Re: [openstack-dev] [ironic] the possible use of dhcp client id

2014-11-17 Thread Chuck Carlino

On 11/17/2014 12:43 PM, Devananda van der Veen wrote:

Thanks for the reply!

On Wed Nov 12 2014 at 2:41:27 PM Chuck Carlino 
chuckjcarl...@gmail.com mailto:chuckjcarl...@gmail.com wrote:


Hi,

I'm working on the neutron side of a couple of ironic issues, and
I need some help.  Here are the issues.

 1. If a nic on an ironic server fails and is replaced by a nic
with a different mac address, neutron's dhcp service will not
serve it the same ip address.  This can be worked around by
deleting the neutron port and creating a new one, but it
leaves a window wherein the ip address could be lost to an
unrelated port creation happening at the same time.
 2. While performing large deployments, a random nic failure can
cause the failure of the entire deploy.  The ability to retry
a failed boot with a different nic has been requested.

It has been proposed that both issues could be at least partially
addressed by adding the ability to use dhcp client id to neutron. 
In this solution, the dhcp client is configured to use a dhcp

client id, and the server associates this client id (instead of
mac address) with the ip address.  Note that this idea just came
up today, so no code exists yet to try things out.

My questions:

For 1, the mac address of the neutron port will be left different
from the actual nic's mac address.  Is that a problem for ironic? 
It makes me feel uneasy, and might confuse users, but that's all I

got.

I think that's a show-stopper, actually.
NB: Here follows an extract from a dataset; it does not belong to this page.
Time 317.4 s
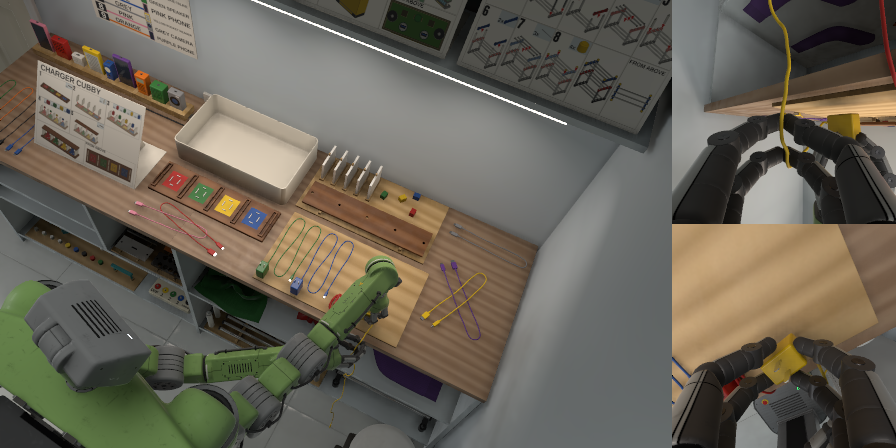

Not just because it would be 
very confusing for operators to see a fake MAC in Nova and the real 
MAC in Ironic. Neutron's lack of knowledge of the physical MAC(s) 
would seem to prevent it performing physical switch configuration (via 
ml2 plugins) for those who choose to use Ironic in a multi-tenant 
environment (eg, OnMetal).


Good to know.


In general, does using dhcp client id present any issues for
booting an ironic server?  I've done a bit of web searching and
from a protocol perspective it looks feasible, but I don't get a
sense of whether it's a good general solution.

A few things come to mind:

- How does the instance know what DHCP client ID to include in its 
request, before it has an IP by which to contact the metadata service? 
It sounds like this feature would only work if Ironic has a pre-boot 
way to pass in data (eg, configdrive). Not all our drivers support 
that today.


So using dhcp client id may not be a general solution.



- Is it possible / desirable to group multiple NICs under a single 
DHCP client ID? If so, then again, it would seem like neutron would 
need to know the physical MACs. (I recall us chatting about port 
bonding at some point, but I'm not sure if these were related 
conversations.)


I'd rather not confuse the issue with any details around how bonding or 
link aggregation works, so let's just say that in case #2 above, the 
guest may or may not be bonding the interfaces.  Since bonding occurs 
after boot, the bonding itself is not pertinent.  But yes, all NICs 
through which network boot can be attempted must present the same 
dhcp_client_id for this solution to work.  I don't see the connection to 
neutron needing correct mac addresses, though, since the client id 
effectively replaces the mac address for ip address lookup.




- What prevents some other server from spoofing the DHCP client ID in 
a multi-tenant environment? Again, folks using an ML2 plugin today are 
able to do MAC filtering on traffic at the switch. Removing knowledge 
of the node's physical MACs looks like it breaks this.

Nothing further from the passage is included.